PyTorchEngine 多线程#

我们已经从PytorchEngine中移除了thread_safe模式，自PR2907起。我们鼓励用户尽可能通过使用服务API或协程来实现高并发，例如：

import asyncio
from lmdeploy import pipeline, PytorchEngineConfig

event_loop = asyncio.new_event_loop()
asyncio.set_event_loop(event_loop)

model_path = 'Llama-3.2-1B-Instruct'
pipe = pipeline(model_path, backend_config=PytorchEngineConfig())

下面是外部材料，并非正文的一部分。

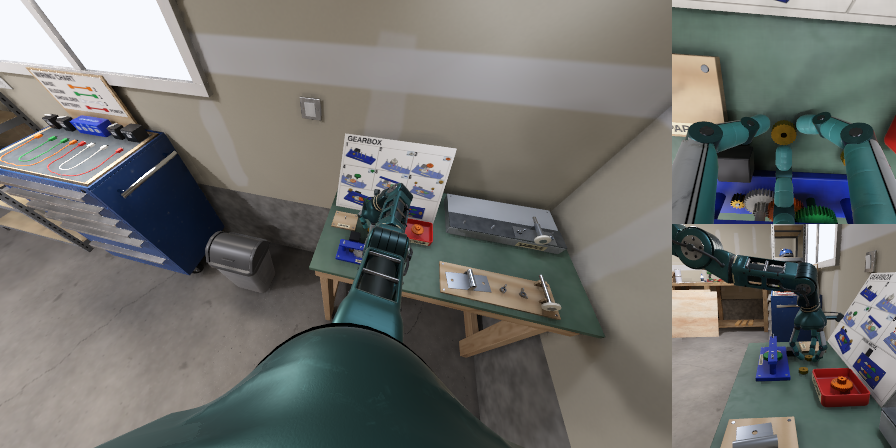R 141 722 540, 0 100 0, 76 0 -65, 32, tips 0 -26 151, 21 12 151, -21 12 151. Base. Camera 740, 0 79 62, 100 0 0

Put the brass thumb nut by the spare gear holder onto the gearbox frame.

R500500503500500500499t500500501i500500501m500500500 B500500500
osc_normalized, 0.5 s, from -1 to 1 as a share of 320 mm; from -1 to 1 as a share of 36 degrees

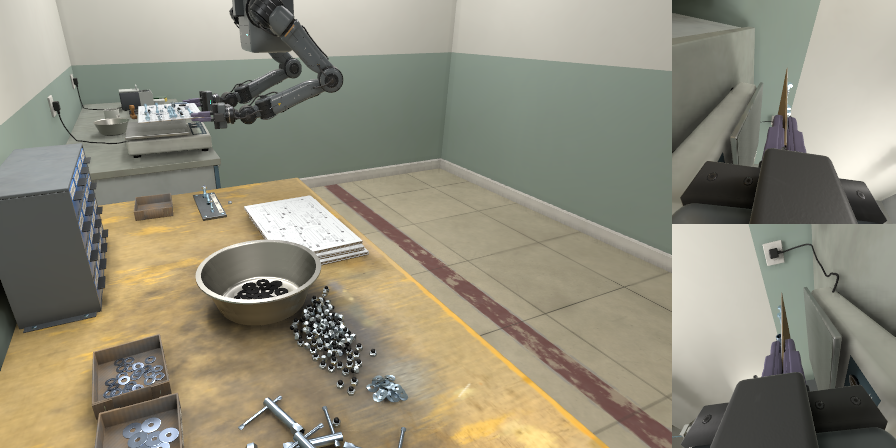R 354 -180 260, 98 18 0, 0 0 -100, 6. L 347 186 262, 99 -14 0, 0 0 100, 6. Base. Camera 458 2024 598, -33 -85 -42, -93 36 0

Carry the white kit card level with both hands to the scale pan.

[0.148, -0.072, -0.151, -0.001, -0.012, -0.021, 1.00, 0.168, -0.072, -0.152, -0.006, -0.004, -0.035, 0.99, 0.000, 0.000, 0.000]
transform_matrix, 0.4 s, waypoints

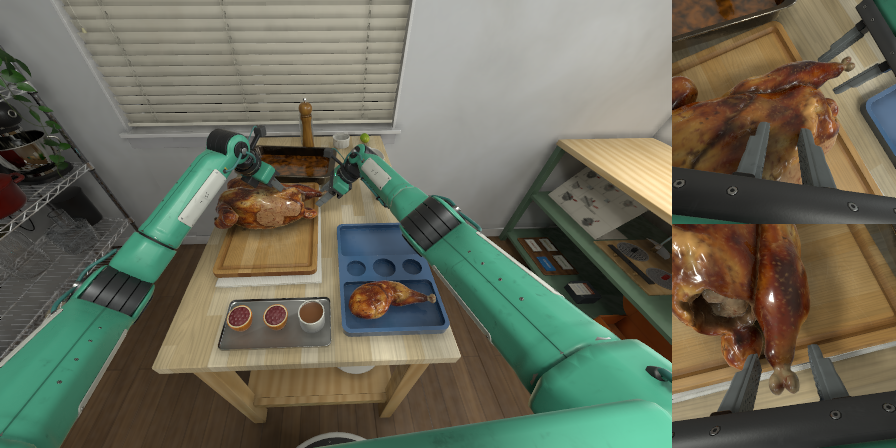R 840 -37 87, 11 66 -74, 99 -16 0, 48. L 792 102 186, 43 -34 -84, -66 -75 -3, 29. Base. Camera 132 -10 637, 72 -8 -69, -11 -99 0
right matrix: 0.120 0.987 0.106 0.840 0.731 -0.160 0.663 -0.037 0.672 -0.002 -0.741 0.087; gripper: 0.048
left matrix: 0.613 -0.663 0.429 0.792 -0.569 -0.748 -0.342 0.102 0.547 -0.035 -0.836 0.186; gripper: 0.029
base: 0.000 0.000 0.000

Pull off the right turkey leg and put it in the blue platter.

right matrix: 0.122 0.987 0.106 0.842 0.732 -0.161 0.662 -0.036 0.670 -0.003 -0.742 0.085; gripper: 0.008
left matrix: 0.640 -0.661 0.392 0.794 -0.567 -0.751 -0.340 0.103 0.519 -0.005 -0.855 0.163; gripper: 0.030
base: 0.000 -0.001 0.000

async def _gather_output():
    tasks = [
        pipe.async_batch_infer('Hakuna Matata'),
        pipe.async_batch_infer('giraffes are heartless creatures'),
    ]
    return await asyncio.gather(*tasks)

output = asyncio.run(_gather_output())
print(output[0].text)
print(output[1].text)

如果你确实需要多线程，可以像下面这样轻松地包装它：

import threading
from queue import Queue
import asyncio
from lmdeploy import pipeline, PytorchEngineConfig

model_path = 'Llama-3.2-1B-Instruct'


async def _batch_infer(inque: Queue, outque: Queue, pipe):
    while True:
        if inque.empty():
            await asyncio.sleep(0)
            continue

        input = inque.get_nowait()
        output = await pipe.async_batch_infer(input)
        outque.put(output)


def server(inques, outques):
    event_loop = asyncio.new_event_loop()
    asyncio.set_event_loop(event_loop)
    pipe = pipeline(model_path, backend_config=PytorchEngineConfig())
    for inque, outque in zip(inques, outques):
        event_loop.create_task(_batch_infer(inque, outque, pipe))
    event_loop.run_forever()

def client(inque, outque, message):
    inque.put(message)
    print(outque.get().text)


inques = [Queue(), Queue()]
outques = [Queue(), Queue()]

t_server = threading.Thread(target=server, args=(inques, outques))
t_client0 = threading.Thread(target=client, args=(inques[0], outques[0], 'Hakuna Matata'))
t_client1 = threading.Thread(target=client, args=(inques[1], outques[1], 'giraffes are heartless creatures'))

t_server.start()
t_client0.start()
t_client1.start()

t_client0.join()
t_client1.join()

[!警告] 不建议这样做，因为多线程会引入额外的开销，导致推理性能不稳定。